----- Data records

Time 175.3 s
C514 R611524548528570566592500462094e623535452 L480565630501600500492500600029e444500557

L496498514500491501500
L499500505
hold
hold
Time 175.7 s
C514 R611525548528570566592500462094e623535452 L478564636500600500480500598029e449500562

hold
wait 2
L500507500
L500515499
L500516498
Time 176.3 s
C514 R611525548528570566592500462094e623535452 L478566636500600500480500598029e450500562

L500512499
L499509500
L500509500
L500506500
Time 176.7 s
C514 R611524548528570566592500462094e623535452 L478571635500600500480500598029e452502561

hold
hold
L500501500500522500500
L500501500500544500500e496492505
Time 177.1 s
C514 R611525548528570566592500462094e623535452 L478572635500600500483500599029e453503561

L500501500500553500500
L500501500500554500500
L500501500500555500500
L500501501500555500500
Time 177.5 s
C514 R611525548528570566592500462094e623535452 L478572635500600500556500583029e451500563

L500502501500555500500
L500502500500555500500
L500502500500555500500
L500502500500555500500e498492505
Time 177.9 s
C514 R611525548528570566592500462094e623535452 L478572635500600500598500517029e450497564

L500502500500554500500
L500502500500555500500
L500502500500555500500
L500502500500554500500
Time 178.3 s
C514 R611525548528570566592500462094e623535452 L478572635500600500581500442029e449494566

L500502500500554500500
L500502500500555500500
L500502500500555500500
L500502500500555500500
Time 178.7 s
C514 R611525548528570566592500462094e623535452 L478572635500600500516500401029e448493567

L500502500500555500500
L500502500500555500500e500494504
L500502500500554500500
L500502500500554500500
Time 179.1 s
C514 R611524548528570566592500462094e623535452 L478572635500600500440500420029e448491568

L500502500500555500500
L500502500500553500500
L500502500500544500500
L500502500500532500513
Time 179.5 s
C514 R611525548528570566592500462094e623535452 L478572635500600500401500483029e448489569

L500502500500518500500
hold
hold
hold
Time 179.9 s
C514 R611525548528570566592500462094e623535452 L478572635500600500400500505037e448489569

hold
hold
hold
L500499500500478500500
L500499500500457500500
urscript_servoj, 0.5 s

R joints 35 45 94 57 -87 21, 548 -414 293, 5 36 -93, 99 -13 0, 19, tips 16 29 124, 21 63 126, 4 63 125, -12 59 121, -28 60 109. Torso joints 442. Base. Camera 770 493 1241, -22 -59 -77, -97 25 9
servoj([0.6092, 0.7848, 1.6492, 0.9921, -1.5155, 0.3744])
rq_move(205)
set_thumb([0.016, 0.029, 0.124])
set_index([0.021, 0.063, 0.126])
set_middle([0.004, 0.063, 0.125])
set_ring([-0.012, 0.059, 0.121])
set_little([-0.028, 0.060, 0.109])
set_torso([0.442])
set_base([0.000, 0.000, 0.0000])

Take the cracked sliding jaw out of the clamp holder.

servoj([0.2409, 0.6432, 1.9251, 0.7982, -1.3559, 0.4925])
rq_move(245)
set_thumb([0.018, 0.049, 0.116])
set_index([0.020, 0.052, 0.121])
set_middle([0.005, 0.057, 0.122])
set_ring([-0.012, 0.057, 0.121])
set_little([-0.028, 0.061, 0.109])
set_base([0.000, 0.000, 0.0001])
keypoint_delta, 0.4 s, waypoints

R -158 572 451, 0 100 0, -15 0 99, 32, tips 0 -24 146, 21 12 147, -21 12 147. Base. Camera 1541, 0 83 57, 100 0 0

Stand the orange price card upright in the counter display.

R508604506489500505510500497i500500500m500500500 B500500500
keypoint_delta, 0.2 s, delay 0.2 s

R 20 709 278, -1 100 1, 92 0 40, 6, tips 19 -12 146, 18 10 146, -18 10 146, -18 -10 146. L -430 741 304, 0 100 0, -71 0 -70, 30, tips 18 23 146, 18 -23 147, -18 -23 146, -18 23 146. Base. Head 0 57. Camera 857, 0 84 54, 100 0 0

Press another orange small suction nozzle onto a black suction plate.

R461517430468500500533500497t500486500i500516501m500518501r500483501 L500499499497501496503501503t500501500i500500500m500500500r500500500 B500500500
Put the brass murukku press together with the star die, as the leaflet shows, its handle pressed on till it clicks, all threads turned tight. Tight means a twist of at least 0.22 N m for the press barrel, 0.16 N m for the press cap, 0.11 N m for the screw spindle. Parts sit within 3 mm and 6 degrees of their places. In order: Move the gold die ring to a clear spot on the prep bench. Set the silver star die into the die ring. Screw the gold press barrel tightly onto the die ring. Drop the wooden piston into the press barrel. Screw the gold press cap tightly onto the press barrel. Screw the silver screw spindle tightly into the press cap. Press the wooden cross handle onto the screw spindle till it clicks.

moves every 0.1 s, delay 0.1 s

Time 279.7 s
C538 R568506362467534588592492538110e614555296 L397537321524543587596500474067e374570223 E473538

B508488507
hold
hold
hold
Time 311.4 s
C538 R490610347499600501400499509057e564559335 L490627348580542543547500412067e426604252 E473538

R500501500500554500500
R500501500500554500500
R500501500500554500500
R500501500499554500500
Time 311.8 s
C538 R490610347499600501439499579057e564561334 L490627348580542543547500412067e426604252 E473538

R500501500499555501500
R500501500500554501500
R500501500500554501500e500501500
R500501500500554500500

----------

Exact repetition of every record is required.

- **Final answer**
Time 175.3 s
C514 R611524548528570566592500462094e623535452 L480565630501600500492500600029e444500557

L496498514500491501500
L499500505
hold
hold
Time 175.7 s
C514 R611525548528570566592500462094e623535452 L478564636500600500480500598029e449500562

hold
wait 2
L500507500
L500515499
L500516498
Time 176.3 s
C514 R611525548528570566592500462094e623535452 L478566636500600500480500598029e450500562

L500512499
L499509500
L500509500
L500506500
Time 176.7 s
C514 R611524548528570566592500462094e623535452 L478571635500600500480500598029e452502561

hold
hold
L500501500500522500500
L500501500500544500500e496492505
Time 177.1 s
C514 R611525548528570566592500462094e623535452 L478572635500600500483500599029e453503561

L500501500500553500500
L500501500500554500500
L500501500500555500500
L500501501500555500500
Time 177.5 s
C514 R611525548528570566592500462094e623535452 L478572635500600500556500583029e451500563

L500502501500555500500
L500502500500555500500
L500502500500555500500
L500502500500555500500e498492505
Time 177.9 s
C514 R611525548528570566592500462094e623535452 L478572635500600500598500517029e450497564

L500502500500554500500
L500502500500555500500
L500502500500555500500
L500502500500554500500
Time 178.3 s
C514 R611525548528570566592500462094e623535452 L478572635500600500581500442029e449494566

L500502500500554500500
L500502500500555500500
L500502500500555500500
L500502500500555500500
Time 178.7 s
C514 R611525548528570566592500462094e623535452 L478572635500600500516500401029e448493567

L500502500500555500500
L500502500500555500500e500494504
L500502500500554500500
L500502500500554500500
Time 179.1 s
C514 R611524548528570566592500462094e623535452 L478572635500600500440500420029e448491568

L500502500500555500500
L500502500500553500500
L500502500500544500500
L500502500500532500513
Time 179.5 s
C514 R611525548528570566592500462094e623535452 L478572635500600500401500483029e448489569

L500502500500518500500
hold
hold
hold
Time 179.9 s
C514 R611525548528570566592500462094e623535452 L478572635500600500400500505037e448489569

hold
hold
hold
L500499500500478500500
L500499500500457500500
urscript_servoj, 0.5 s

R joints 35 45 94 57 -87 21, 548 -414 293, 5 36 -93, 99 -13 0, 19, tips 16 29 124, 21 63 126, 4 63 125, -12 59 121, -28 60 109. Torso joints 442. Base. Camera 770 493 1241, -22 -59 -77, -97 25 9
servoj([0.6092, 0.7848, 1.6492, 0.9921, -1.5155, 0.3744])
rq_move(205)
set_thumb([0.016, 0.029, 0.124])
set_index([0.021, 0.063, 0.126])
set_middle([0.004, 0.063, 0.125])
set_ring([-0.012, 0.059, 0.121])
set_little([-0.028, 0.060, 0.109])
set_torso([0.442])
set_base([0.000, 0.000, 0.0000])

Take the cracked sliding jaw out of the clamp holder.

servoj([0.2409, 0.6432, 1.9251, 0.7982, -1.3559, 0.4925])
rq_move(245)
set_thumb([0.018, 0.049, 0.116])
set_index([0.020, 0.052, 0.121])
set_middle([0.005, 0.057, 0.122])
set_ring([-0.012, 0.057, 0.121])
set_little([-0.028, 0.061, 0.109])
set_base([0.000, 0.000, 0.0001])
keypoint_delta, 0.4 s, waypoints

R -158 572 451, 0 100 0, -15 0 99, 32, tips 0 -24 146, 21 12 147, -21 12 147. Base. Camera 1541, 0 83 57, 100 0 0

Stand the orange price card upright in the counter display.

R508604506489500505510500497i500500500m500500500 B500500500
keypoint_delta, 0.2 s, delay 0.2 s

R 20 709 278, -1 100 1, 92 0 40, 6, tips 19 -12 146, 18 10 146, -18 10 146, -18 -10 146. L -430 741 304, 0 100 0, -71 0 -70, 30, tips 18 23 146, 18 -23 147, -18 -23 146, -18 23 146. Base. Head 0 57. Camera 857, 0 84 54, 100 0 0

Press another orange small suction nozzle onto a black suction plate.

R461517430468500500533500497t500486500i500516501m500518501r500483501 L500499499497501496503501503t500501500i500500500m500500500r500500500 B500500500
Put the brass murukku press together with the star die, as the leaflet shows, its handle pressed on till it clicks, all threads turned tight. Tight means a twist of at least 0.22 N m for the press barrel, 0.16 N m for the press cap, 0.11 N m for the screw spindle. Parts sit within 3 mm and 6 degrees of their places. In order: Move the gold die ring to a clear spot on the prep bench. Set the silver star die into the die ring. Screw the gold press barrel tightly onto the die ring. Drop the wooden piston into the press barrel. Screw the gold press cap tightly onto the press barrel. Screw the silver screw spindle tightly into the press cap. Press the wooden cross handle onto the screw spindle till it clicks.

moves every 0.1 s, delay 0.1 s

Time 279.7 s
C538 R568506362467534588592492538110e614555296 L397537321524543587596500474067e374570223 E473538

B508488507
hold
hold
hold
Time 311.4 s
C538 R490610347499600501400499509057e564559335 L490627348580542543547500412067e426604252 E473538

R500501500500554500500
R500501500500554500500
R500501500500554500500
R500501500499554500500
Time 311.8 s
C538 R490610347499600501439499579057e564561334 L490627348580542543547500412067e426604252 E473538

R500501500499555501500
R500501500500554501500
R500501500500554501500e500501500
R500501500500554500500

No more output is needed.